Многие улыбались: ишь ты, Лиза, и до мужа добралась, не пожалела!
Уходя с собрания, Антонина Сергеевна снова увидела Лизу около Петра Петровича; окруженные товарищами, они оживленно спорили, и оба, видимо, были довольны.
Смиряя боль, она старалась понять, что же такое случилось и почему. Она придирчиво пересматривала свою жизнь с Петром — перелистывала ее, как книгу, и с грустью видела, что книга скучная, все страницы похожи одна на другую. А ведь начиналась жизнь хорошо, интересно. Была и работа, и комсомольские споры, и бурные демонстрации протеста против какой-то угрозы Чемберлена, когда свистели и выкрикивали: «Лорду — в морду! Лорду — в морду!», и физкультурный парад, и катанье на лодках, и любовь с мечтами о том, что будут они жить лучше и дружнее всех, никогда не ссориться и не разлучаться. Что ж, и не ссорились, и не разлучались, да только воли оказались не две, а одна. Почему? У самой ли такой характер оказался, или не было в жизни большого, настоящего интереса? Теперь она понимала, что быстро увяла душа, замкнулась в своем маленьком мирке и мужу не стала ни другом, ни товарищем, ни даже возлюбленной, а только хозяйкой дома, стряпухой, прачкой да нянькой его детей. Первые годы он еще звал: «Пойдем погуляем, Тоня», но у нее оказывалось — то тесто поставлено, то белье замочено, то полы неделю не мыты. Придут в воскресенье товарищи — звать в кино, она предложит: «Идите, иди, Петюша, я пирожки задумала, к обеду возвращайтесь». Так и привык он: дома чисто, уютно, пироги испечены, рубашки наглажены — и все. Скучно ему стало дома? Наверное, скучно. Последние годы он и не бывал дома. Правда, занят был, учился, общественной работой увлекался, не гулял, но домой приходил как гость. С детьми поиграет — да и спать. Отстала она от всего, что занимало его, ни посоветовать не могла, ни обсудить вместе с ним.

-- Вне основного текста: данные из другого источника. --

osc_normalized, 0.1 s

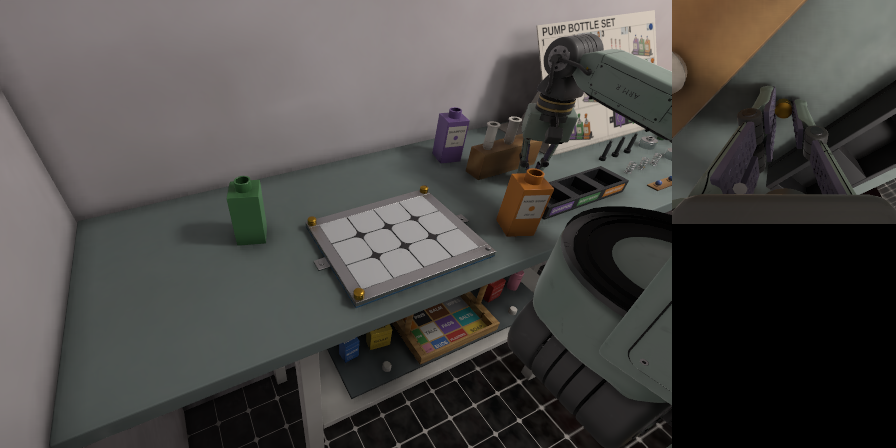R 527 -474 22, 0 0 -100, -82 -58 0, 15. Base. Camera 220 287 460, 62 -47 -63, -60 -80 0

Может, потому он и не мог расстаться с Лизой, хотя, конечно, и мучился и жалел семью. Все так. Но если Петру хотелось, чтобы жена была ему другом и соратником, почему он ни разу за столько лет не попытался поговорить с нею об этом? Разве она не поняла бы, не откликнулась всей душой? Мать с детства учила ее, что женщина должна быть образцовой хозяйкой, и она научилась и готовить, и шить, и гладить, и поддерживать в доме щегольскую чистоту, и сама всегда была опрятна, ровна, ласкова и с мужем, и с детьми. А большая жизнь прошла стороной — может, потому, что очень рано вышла замуж? Уйдя с работы после рождения Николеньки, она рассталась и с комсомолом. Думала она тогда об этом? Да, не раз думала. Собиралась сходить в комитет комсомола узнать, как же ей теперь быть, но не собралась. А потом вспомнила, что если не уплатишь взносы за три месяца, механически выбываешь. Схватила свой билет — пятый месяц пошел. Так и кончилась ее комсомольская жизнь. Если бы к ней, молодой матери, зашел кто-нибудь из комсомольцев, поговорил с нею, научил... Если бы Петр поинтересовался, посоветовал, предложил: «Иди в комитет, я пока побуду с ребенком»...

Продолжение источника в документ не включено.